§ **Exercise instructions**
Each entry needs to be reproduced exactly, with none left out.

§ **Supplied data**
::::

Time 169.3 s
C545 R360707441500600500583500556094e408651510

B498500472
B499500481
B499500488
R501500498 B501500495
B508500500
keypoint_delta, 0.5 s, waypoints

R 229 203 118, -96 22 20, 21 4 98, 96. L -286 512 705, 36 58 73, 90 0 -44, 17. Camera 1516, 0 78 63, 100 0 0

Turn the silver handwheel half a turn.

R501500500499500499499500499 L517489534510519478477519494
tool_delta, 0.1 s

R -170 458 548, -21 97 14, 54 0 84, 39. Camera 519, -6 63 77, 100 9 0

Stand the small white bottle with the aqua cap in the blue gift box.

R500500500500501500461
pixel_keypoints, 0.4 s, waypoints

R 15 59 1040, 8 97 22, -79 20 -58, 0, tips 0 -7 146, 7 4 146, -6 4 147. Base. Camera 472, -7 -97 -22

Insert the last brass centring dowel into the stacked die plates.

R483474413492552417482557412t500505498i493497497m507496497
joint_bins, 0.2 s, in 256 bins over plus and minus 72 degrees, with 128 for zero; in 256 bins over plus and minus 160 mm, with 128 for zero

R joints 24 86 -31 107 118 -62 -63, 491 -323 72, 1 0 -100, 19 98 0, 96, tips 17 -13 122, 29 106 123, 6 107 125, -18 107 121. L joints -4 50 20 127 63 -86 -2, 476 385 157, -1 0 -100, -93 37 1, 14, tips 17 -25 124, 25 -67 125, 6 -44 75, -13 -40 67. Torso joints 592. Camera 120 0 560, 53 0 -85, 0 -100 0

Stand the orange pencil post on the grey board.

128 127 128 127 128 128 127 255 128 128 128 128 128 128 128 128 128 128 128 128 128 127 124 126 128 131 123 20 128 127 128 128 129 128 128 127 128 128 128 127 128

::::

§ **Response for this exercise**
Time 169.3 s
C545 R360707441500600500583500556094e408651510

B498500472
B499500481
B499500488
R501500498 B501500495
B508500500
keypoint_delta, 0.5 s, waypoints

R 229 203 118, -96 22 20, 21 4 98, 96. L -286 512 705, 36 58 73, 90 0 -44, 17. Camera 1516, 0 78 63, 100 0 0

Turn the silver handwheel half a turn.

R501500500499500499499500499 L517489534510519478477519494
tool_delta, 0.1 s

R -170 458 548, -21 97 14, 54 0 84, 39. Camera 519, -6 63 77, 100 9 0

Stand the small white bottle with the aqua cap in the blue gift box.

R500500500500501500461
pixel_keypoints, 0.4 s, waypoints

R 15 59 1040, 8 97 22, -79 20 -58, 0, tips 0 -7 146, 7 4 146, -6 4 147. Base. Camera 472, -7 -97 -22

Insert the last brass centring dowel into the stacked die plates.

R483474413492552417482557412t500505498i493497497m507496497
joint_bins, 0.2 s, in 256 bins over plus and minus 72 degrees, with 128 for zero; in 256 bins over plus and minus 160 mm, with 128 for zero

R joints 24 86 -31 107 118 -62 -63, 491 -323 72, 1 0 -100, 19 98 0, 96, tips 17 -13 122, 29 106 123, 6 107 125, -18 107 121. L joints -4 50 20 127 63 -86 -2, 476 385 157, -1 0 -100, -93 37 1, 14, tips 17 -25 124, 25 -67 125, 6 -44 75, -13 -40 67. Torso joints 592. Camera 120 0 560, 53 0 -85, 0 -100 0

Stand the orange pencil post on the grey board.

128 127 128 127 128 128 127 255 128 128 128 128 128 128 128 128 128 128 128 128 128 127 124 126 128 131 123 20 128 127 128 128 129 128 128 127 128 128 128 127 128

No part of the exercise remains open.